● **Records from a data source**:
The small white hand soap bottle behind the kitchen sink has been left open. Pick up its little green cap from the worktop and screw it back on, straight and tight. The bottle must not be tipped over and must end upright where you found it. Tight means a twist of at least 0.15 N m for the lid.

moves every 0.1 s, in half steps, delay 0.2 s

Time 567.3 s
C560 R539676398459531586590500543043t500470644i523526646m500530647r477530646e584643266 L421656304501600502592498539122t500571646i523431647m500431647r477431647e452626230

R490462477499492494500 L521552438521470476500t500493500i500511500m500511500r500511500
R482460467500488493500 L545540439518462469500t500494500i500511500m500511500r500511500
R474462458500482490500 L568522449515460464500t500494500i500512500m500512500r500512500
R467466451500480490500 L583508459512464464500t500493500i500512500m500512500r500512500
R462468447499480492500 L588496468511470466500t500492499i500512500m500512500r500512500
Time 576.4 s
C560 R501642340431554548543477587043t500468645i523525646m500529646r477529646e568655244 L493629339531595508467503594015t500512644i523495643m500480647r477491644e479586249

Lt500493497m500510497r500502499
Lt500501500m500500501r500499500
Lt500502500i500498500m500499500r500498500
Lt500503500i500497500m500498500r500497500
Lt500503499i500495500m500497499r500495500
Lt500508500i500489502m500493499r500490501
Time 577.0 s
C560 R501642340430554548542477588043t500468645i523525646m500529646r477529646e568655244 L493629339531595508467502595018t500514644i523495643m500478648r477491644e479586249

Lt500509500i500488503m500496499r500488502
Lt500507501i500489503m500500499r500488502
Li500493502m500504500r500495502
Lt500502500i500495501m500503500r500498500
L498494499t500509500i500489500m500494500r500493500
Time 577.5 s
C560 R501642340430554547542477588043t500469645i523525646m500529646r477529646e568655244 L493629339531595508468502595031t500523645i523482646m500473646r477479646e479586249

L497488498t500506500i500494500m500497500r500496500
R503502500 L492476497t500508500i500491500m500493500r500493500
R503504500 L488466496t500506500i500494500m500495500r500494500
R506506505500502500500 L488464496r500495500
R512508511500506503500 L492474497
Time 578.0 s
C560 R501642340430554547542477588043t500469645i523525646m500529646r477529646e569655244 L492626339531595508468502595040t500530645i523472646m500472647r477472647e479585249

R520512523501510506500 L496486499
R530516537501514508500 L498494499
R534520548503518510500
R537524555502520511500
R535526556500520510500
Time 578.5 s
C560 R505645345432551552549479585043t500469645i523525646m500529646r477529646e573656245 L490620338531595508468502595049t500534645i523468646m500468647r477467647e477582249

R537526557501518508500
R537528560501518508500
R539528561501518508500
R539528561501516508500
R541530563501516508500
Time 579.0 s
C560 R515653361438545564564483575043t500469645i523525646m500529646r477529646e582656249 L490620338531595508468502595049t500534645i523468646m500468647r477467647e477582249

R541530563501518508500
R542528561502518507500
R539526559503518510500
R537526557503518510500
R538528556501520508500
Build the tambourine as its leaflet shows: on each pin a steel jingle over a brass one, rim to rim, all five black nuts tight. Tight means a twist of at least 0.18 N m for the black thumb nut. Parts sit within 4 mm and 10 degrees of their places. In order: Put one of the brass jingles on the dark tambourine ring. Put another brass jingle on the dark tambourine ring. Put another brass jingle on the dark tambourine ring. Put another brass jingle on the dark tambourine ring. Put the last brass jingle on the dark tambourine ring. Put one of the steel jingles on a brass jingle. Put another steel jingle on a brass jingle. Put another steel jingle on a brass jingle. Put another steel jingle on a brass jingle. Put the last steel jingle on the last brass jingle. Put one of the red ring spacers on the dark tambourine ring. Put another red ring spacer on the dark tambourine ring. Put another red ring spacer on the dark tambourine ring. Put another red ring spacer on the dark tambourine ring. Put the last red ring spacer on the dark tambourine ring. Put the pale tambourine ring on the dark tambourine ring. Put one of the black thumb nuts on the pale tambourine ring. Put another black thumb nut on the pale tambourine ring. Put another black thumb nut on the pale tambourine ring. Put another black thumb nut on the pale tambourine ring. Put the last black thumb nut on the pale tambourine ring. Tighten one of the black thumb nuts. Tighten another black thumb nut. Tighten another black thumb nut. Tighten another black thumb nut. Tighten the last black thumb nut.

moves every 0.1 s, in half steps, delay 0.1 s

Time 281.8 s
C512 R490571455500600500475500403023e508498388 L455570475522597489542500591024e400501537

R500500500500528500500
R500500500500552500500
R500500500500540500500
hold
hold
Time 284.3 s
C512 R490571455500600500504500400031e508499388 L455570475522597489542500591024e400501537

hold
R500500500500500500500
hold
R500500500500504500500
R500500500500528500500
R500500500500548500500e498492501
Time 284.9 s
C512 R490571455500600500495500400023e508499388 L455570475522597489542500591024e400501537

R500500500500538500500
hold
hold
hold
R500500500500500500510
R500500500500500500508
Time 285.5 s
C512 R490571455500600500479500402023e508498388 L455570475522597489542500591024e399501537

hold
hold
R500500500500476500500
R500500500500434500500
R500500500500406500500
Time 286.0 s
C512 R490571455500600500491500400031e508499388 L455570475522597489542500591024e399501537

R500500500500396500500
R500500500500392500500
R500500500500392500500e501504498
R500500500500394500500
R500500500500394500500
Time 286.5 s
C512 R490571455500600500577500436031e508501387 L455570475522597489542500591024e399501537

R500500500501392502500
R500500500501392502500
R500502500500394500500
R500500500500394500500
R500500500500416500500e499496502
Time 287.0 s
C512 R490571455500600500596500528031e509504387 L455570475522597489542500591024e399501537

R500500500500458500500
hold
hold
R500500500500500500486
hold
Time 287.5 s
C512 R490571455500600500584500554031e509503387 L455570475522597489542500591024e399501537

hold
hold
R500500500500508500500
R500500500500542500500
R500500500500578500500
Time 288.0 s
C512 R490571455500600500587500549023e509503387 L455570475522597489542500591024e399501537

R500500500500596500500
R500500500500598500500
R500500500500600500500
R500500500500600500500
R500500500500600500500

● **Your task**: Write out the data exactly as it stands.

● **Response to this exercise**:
The small white hand soap bottle behind the kitchen sink has been left open. Pick up its little green cap from the worktop and screw it back on, straight and tight. The bottle must not be tipped over and must end upright where you found it. Tight means a twist of at least 0.15 N m for the lid.

moves every 0.1 s, in half steps, delay 0.2 s

Time 567.3 s
C560 R539676398459531586590500543043t500470644i523526646m500530647r477530646e584643266 L421656304501600502592498539122t500571646i523431647m500431647r477431647e452626230

R490462477499492494500 L521552438521470476500t500493500i500511500m500511500r500511500
R482460467500488493500 L545540439518462469500t500494500i500511500m500511500r500511500
R474462458500482490500 L568522449515460464500t500494500i500512500m500512500r500512500
R467466451500480490500 L583508459512464464500t500493500i500512500m500512500r500512500
R462468447499480492500 L588496468511470466500t500492499i500512500m500512500r500512500
Time 576.4 s
C560 R501642340431554548543477587043t500468645i523525646m500529646r477529646e568655244 L493629339531595508467503594015t500512644i523495643m500480647r477491644e479586249

Lt500493497m500510497r500502499
Lt500501500m500500501r500499500
Lt500502500i500498500m500499500r500498500
Lt500503500i500497500m500498500r500497500
Lt500503499i500495500m500497499r500495500
Lt500508500i500489502m500493499r500490501
Time 577.0 s
C560 R501642340430554548542477588043t500468645i523525646m500529646r477529646e568655244 L493629339531595508467502595018t500514644i523495643m500478648r477491644e479586249

Lt500509500i500488503m500496499r500488502
Lt500507501i500489503m500500499r500488502
Li500493502m500504500r500495502
Lt500502500i500495501m500503500r500498500
L498494499t500509500i500489500m500494500r500493500
Time 577.5 s
C560 R501642340430554547542477588043t500469645i523525646m500529646r477529646e568655244 L493629339531595508468502595031t500523645i523482646m500473646r477479646e479586249

L497488498t500506500i500494500m500497500r500496500
R503502500 L492476497t500508500i500491500m500493500r500493500
R503504500 L488466496t500506500i500494500m500495500r500494500
R506506505500502500500 L488464496r500495500
R512508511500506503500 L492474497
Time 578.0 s
C560 R501642340430554547542477588043t500469645i523525646m500529646r477529646e569655244 L492626339531595508468502595040t500530645i523472646m500472647r477472647e479585249

R520512523501510506500 L496486499
R530516537501514508500 L498494499
R534520548503518510500
R537524555502520511500
R535526556500520510500
Time 578.5 s
C560 R505645345432551552549479585043t500469645i523525646m500529646r477529646e573656245 L490620338531595508468502595049t500534645i523468646m500468647r477467647e477582249

R537526557501518508500
R537528560501518508500
R539528561501518508500
R539528561501516508500
R541530563501516508500
Time 579.0 s
C560 R515653361438545564564483575043t500469645i523525646m500529646r477529646e582656249 L490620338531595508468502595049t500534645i523468646m500468647r477467647e477582249

R541530563501518508500
R542528561502518507500
R539526559503518510500
R537526557503518510500
R538528556501520508500
Build the tambourine as its leaflet shows: on each pin a steel jingle over a brass one, rim to rim, all five black nuts tight. Tight means a twist of at least 0.18 N m for the black thumb nut. Parts sit within 4 mm and 10 degrees of their places. In order: Put one of the brass jingles on the dark tambourine ring. Put another brass jingle on the dark tambourine ring. Put another brass jingle on the dark tambourine ring. Put another brass jingle on the dark tambourine ring. Put the last brass jingle on the dark tambourine ring. Put one of the steel jingles on a brass jingle. Put another steel jingle on a brass jingle. Put another steel jingle on a brass jingle. Put another steel jingle on a brass jingle. Put the last steel jingle on the last brass jingle. Put one of the red ring spacers on the dark tambourine ring. Put another red ring spacer on the dark tambourine ring. Put another red ring spacer on the dark tambourine ring. Put another red ring spacer on the dark tambourine ring. Put the last red ring spacer on the dark tambourine ring. Put the pale tambourine ring on the dark tambourine ring. Put one of the black thumb nuts on the pale tambourine ring. Put another black thumb nut on the pale tambourine ring. Put another black thumb nut on the pale tambourine ring. Put another black thumb nut on the pale tambourine ring. Put the last black thumb nut on the pale tambourine ring. Tighten one of the black thumb nuts. Tighten another black thumb nut. Tighten another black thumb nut. Tighten another black thumb nut. Tighten the last black thumb nut.

moves every 0.1 s, in half steps, delay 0.1 s

Time 281.8 s
C512 R490571455500600500475500403023e508498388 L455570475522597489542500591024e400501537

R500500500500528500500
R500500500500552500500
R500500500500540500500
hold
hold
Time 284.3 s
C512 R490571455500600500504500400031e508499388 L455570475522597489542500591024e400501537

hold
R500500500500500500500
hold
R500500500500504500500
R500500500500528500500
R500500500500548500500e498492501
Time 284.9 s
C512 R490571455500600500495500400023e508499388 L455570475522597489542500591024e400501537

R500500500500538500500
hold
hold
hold
R500500500500500500510
R500500500500500500508
Time 285.5 s
C512 R490571455500600500479500402023e508498388 L455570475522597489542500591024e399501537

hold
hold
R500500500500476500500
R500500500500434500500
R500500500500406500500
Time 286.0 s
C512 R490571455500600500491500400031e508499388 L455570475522597489542500591024e399501537

R500500500500396500500
R500500500500392500500
R500500500500392500500e501504498
R500500500500394500500
R500500500500394500500
Time 286.5 s
C512 R490571455500600500577500436031e508501387 L455570475522597489542500591024e399501537

R500500500501392502500
R500500500501392502500
R500502500500394500500
R500500500500394500500
R500500500500416500500e499496502
Time 287.0 s
C512 R490571455500600500596500528031e509504387 L455570475522597489542500591024e399501537

R500500500500458500500
hold
hold
R500500500500500500486
hold
Time 287.5 s
C512 R490571455500600500584500554031e509503387 L455570475522597489542500591024e399501537

hold
hold
R500500500500508500500
R500500500500542500500
R500500500500578500500
Time 288.0 s
C512 R490571455500600500587500549023e509503387 L455570475522597489542500591024e399501537

R500500500500596500500
R500500500500598500500
R500500500500600500500
R500500500500600500500
R500500500500600500500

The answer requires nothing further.